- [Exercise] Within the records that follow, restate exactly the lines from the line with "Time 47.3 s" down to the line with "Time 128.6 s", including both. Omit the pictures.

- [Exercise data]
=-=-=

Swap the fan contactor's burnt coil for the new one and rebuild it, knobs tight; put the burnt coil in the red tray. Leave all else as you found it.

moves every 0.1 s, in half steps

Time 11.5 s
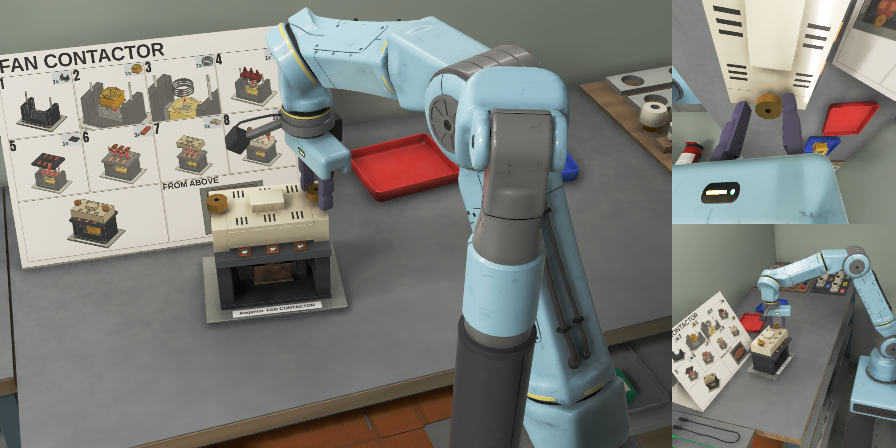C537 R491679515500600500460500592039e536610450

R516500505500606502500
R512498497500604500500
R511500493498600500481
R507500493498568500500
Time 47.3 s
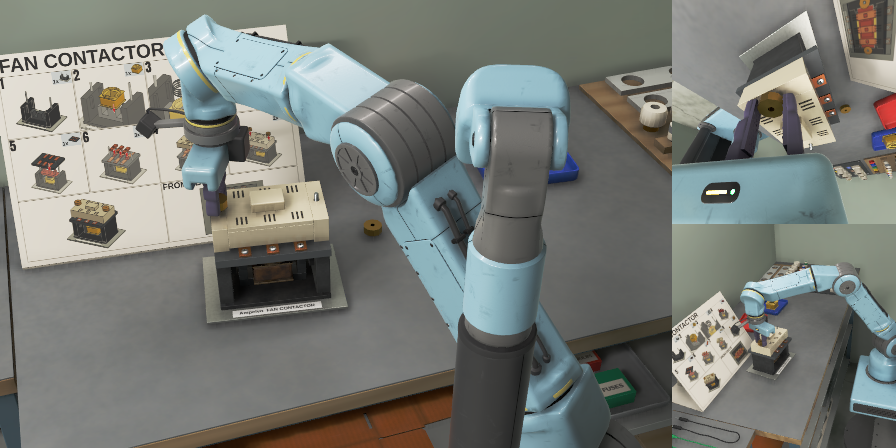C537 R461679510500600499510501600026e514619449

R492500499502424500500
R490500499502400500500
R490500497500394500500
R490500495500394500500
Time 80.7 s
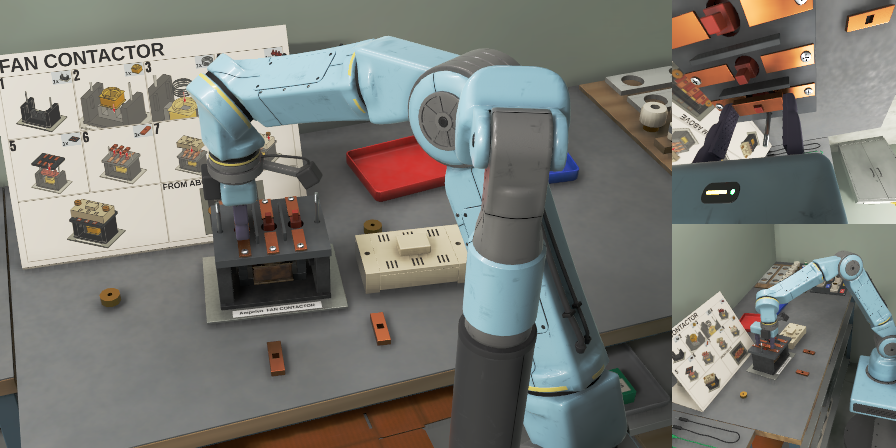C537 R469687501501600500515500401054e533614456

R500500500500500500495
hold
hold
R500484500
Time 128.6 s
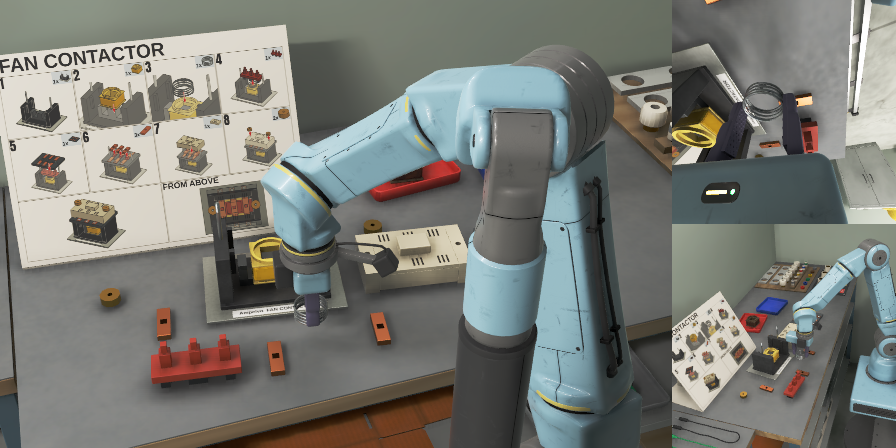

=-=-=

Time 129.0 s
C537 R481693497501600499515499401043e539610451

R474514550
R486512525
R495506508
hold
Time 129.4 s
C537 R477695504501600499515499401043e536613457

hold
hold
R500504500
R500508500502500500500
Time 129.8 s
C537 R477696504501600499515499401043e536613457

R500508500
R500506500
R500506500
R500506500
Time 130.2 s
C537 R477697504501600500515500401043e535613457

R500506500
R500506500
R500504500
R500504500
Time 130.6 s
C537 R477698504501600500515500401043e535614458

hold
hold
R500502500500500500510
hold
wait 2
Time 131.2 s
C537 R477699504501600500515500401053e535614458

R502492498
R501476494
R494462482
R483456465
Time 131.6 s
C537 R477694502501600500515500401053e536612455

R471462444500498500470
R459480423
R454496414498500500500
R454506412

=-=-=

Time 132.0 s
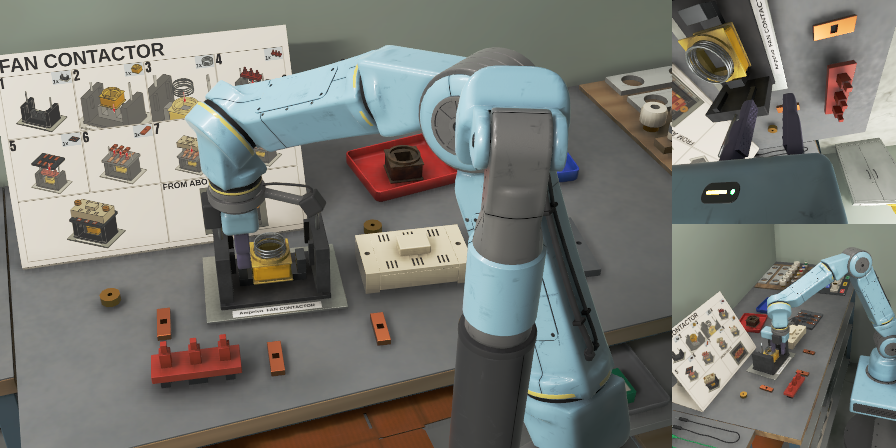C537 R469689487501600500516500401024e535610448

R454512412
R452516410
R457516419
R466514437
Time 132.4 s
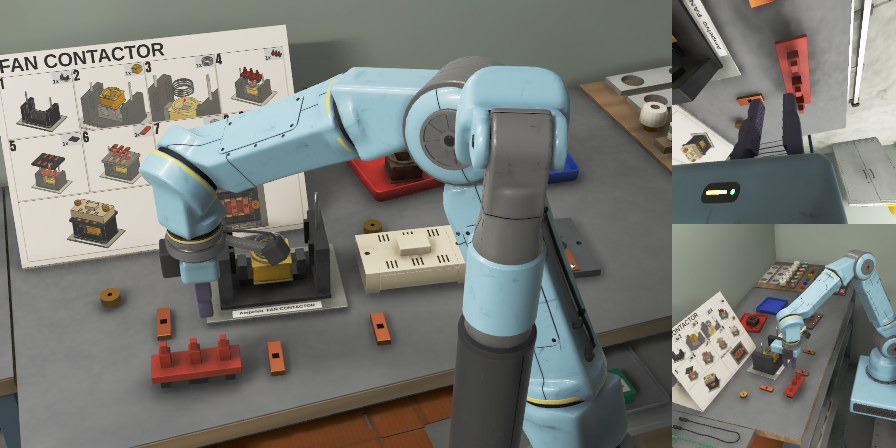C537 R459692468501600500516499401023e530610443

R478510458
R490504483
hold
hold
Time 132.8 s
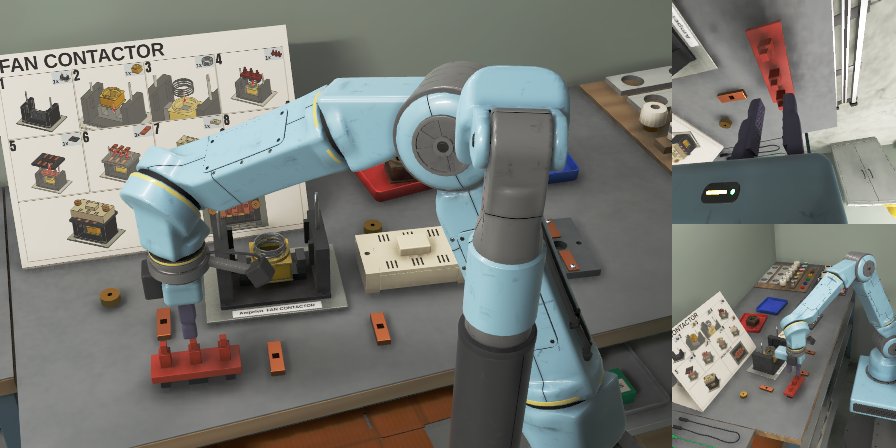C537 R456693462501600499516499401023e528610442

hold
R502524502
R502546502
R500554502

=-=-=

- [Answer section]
Time 47.3 s
C537 R461679510500600499510501600026e514619449

R492500499502424500500
R490500499502400500500
R490500497500394500500
R490500495500394500500
Time 80.7 s
C537 R469687501501600500515500401054e533614456

R500500500500500500495
hold
hold
R500484500
Time 128.6 s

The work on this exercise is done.